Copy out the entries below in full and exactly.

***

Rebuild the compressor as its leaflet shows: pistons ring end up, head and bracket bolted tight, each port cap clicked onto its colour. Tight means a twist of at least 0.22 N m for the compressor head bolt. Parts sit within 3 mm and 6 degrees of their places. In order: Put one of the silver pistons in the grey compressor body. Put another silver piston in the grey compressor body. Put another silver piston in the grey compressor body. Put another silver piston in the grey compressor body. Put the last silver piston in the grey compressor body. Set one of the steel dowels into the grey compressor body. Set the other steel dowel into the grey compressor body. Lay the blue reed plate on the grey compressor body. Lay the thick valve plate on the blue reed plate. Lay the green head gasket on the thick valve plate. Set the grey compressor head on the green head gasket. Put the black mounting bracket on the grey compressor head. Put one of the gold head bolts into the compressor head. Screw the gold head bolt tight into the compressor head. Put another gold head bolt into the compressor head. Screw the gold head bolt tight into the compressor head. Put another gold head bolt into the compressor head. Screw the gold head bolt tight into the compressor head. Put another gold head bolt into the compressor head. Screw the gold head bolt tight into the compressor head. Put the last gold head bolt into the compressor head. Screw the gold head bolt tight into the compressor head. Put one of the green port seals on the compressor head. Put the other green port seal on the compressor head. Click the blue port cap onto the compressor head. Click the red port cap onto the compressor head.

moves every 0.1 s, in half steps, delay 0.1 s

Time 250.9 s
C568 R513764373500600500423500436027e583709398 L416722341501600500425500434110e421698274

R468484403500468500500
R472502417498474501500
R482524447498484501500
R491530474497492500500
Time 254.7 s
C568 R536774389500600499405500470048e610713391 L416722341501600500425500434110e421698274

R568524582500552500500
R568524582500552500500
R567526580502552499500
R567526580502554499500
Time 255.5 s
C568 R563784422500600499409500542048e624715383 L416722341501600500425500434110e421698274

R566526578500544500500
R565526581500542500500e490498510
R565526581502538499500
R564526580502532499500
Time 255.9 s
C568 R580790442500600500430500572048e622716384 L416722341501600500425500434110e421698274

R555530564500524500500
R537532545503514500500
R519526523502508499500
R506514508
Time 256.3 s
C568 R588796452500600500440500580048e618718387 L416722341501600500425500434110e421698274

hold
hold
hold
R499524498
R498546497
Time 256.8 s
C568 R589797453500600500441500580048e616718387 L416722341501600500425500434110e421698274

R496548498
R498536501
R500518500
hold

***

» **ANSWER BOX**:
Rebuild the compressor as its leaflet shows: pistons ring end up, head and bracket bolted tight, each port cap clicked onto its colour. Tight means a twist of at least 0.22 N m for the compressor head bolt. Parts sit within 3 mm and 6 degrees of their places. In order: Put one of the silver pistons in the grey compressor body. Put another silver piston in the grey compressor body. Put another silver piston in the grey compressor body. Put another silver piston in the grey compressor body. Put the last silver piston in the grey compressor body. Set one of the steel dowels into the grey compressor body. Set the other steel dowel into the grey compressor body. Lay the blue reed plate on the grey compressor body. Lay the thick valve plate on the blue reed plate. Lay the green head gasket on the thick valve plate. Set the grey compressor head on the green head gasket. Put the black mounting bracket on the grey compressor head. Put one of the gold head bolts into the compressor head. Screw the gold head bolt tight into the compressor head. Put another gold head bolt into the compressor head. Screw the gold head bolt tight into the compressor head. Put another gold head bolt into the compressor head. Screw the gold head bolt tight into the compressor head. Put another gold head bolt into the compressor head. Screw the gold head bolt tight into the compressor head. Put the last gold head bolt into the compressor head. Screw the gold head bolt tight into the compressor head. Put one of the green port seals on the compressor head. Put the other green port seal on the compressor head. Click the blue port cap onto the compressor head. Click the red port cap onto the compressor head.

moves every 0.1 s, in half steps, delay 0.1 s

Time 250.9 s
C568 R513764373500600500423500436027e583709398 L416722341501600500425500434110e421698274

R468484403500468500500
R472502417498474501500
R482524447498484501500
R491530474497492500500
Time 254.7 s
C568 R536774389500600499405500470048e610713391 L416722341501600500425500434110e421698274

R568524582500552500500
R568524582500552500500
R567526580502552499500
R567526580502554499500
Time 255.5 s
C568 R563784422500600499409500542048e624715383 L416722341501600500425500434110e421698274

R566526578500544500500
R565526581500542500500e490498510
R565526581502538499500
R564526580502532499500
Time 255.9 s
C568 R580790442500600500430500572048e622716384 L416722341501600500425500434110e421698274

R555530564500524500500
R537532545503514500500
R519526523502508499500
R506514508
Time 256.3 s
C568 R588796452500600500440500580048e618718387 L416722341501600500425500434110e421698274

hold
hold
hold
R499524498
R498546497
Time 256.8 s
C568 R589797453500600500441500580048e616718387 L416722341501600500425500434110e421698274

R496548498
R498536501
R500518500
hold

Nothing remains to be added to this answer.